I no longer have to sit anxiously watching a terminal output, babysitting an AI to ensure it doesn’t run off a cliff. Instead, I can pack up my laptop, step out of the office, and take a walk around Minato Mirai. With the beautiful views of the bay stretching out before me, I can actually stop and take photos of the surreal, towering summer cumulus clouds. While I’m strolling near the water, feeling the breeze, my phone vibrates. It’s a Slack message from Faye. She has finished reviewing a massive Pull Request and found a subtle edge case.

Standing there by the bay, I read the summarized diff on my screen. I use voice-to-text to reply in the Slack thread, asking her to verify the database transaction rollback logic and go through the authentication flow via the Playwright agent skill, and then slip my phone back into my pocket. By the time I return to the office, the updated report is waiting for me, perfectly aligned with the project’s strict constraints. I do a quick sanity check and hit merge.

Another evening, I was at the local supermarket doing my grocery shopping. I was holding a shopping basket, standing in the produce aisle trying to decide what to cook for dinner, when my phone buzzed. It was Faye again. She had reached a critical checkpoint while refactoring a legacy module and needed permission to execute a batch of search bash commands and kick off the test suite. An amber-colored card popped up in Slack showing the exact bash command she wanted to run.
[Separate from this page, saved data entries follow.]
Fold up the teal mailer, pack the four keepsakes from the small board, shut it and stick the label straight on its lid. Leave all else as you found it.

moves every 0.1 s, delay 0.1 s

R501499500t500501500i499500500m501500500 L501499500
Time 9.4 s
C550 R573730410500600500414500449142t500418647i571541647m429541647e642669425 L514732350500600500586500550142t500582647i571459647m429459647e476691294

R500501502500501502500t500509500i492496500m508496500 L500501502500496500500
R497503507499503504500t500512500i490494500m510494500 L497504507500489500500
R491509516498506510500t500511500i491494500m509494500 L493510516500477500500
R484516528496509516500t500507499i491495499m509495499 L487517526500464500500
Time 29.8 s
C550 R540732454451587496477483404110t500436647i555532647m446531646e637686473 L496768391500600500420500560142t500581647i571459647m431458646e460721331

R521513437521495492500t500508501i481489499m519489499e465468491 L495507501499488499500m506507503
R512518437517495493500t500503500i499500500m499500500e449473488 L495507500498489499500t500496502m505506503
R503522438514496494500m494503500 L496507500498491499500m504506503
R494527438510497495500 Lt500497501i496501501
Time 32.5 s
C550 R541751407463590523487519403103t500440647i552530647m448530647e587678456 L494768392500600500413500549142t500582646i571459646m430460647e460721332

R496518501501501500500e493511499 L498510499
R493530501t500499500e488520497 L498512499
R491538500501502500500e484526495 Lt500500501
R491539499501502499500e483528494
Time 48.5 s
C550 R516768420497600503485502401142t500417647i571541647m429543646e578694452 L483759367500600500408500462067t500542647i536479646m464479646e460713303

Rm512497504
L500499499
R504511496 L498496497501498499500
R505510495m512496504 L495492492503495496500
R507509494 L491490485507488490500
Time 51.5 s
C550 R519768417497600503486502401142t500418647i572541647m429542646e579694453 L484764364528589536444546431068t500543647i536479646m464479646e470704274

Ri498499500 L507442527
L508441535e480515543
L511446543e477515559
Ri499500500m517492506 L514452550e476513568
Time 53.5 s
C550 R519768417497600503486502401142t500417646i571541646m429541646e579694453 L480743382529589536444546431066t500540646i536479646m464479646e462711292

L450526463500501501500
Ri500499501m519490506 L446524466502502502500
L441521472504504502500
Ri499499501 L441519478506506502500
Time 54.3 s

With my free hand, I simply tapped “Approve” right there in the aisle, and went back to picking out vegetables and bentos. By the time I got home, unpacked the groceries, and washed my hands, the tests had passed, and the commit was pushed and waiting for my final review.

No tunnel. No SSH app. No remote desktop. No copying code to my phone. No sitting at my desk waiting for an agent to ask a question it could have asked 20 minutes ago. I can walk to Minato Mirai and take photos along the waterfront. I can sit in a meeting in a different building. I can get a haircut. The agent works. When it needs me, it finds me. When it doesn’t, I know she is doing her job.

About Faye

Faye is named from the old word “fae,” meaning fairy — a gentle spirit who slips into your editor like moonlight through a window. She reads the shape of your thoughts, tidies what is tangled, and whispers the answer just before you think to ask. You may forget she is there — and that is how you know she has done her job well.

Faye isn’t an argument against automation. It’s an argument that the shape of automation should fit the shape of the constraints, not the other way around. We didn’t need to chase the chaotic, fully autonomous “vibe coding” trend to find real value in AI. By accepting our enterprise constraints and intentionally keeping the human firmly in the loop, we didn’t just protect our codebase and our token budget. We completely removed the physical anchor of the desk, creating a workflow that fits seamlessly and securely into real life.

For a newcomer who wants to learn, that means an agent that explains each step and waits for understanding. For a senior developer who wants freedom of movement, that means a Slack bridge that brings the agent’s questions to wherever they are. For a project budget, that means Azure billing integration instead of shadow API keys. For a security audit, that means code that never leaves the local machine and a model endpoint behind Microsoft Foundry. These are all the same principle: the human stays in the loop not because the agent can’t work alone, but because the organization works better when someone is accountable for each decision.

Now, when Faye posts an amber card asking whether to run a migration script, my first reaction isn’t “I need to get back to my desk.” It’s a glance at my phone, a tap, and back to whatever I was doing — a walk along the harbor, a conversation with a colleague, a cup of coffee in the sun.

The agent is working. I’m living. And the code has never left my machine.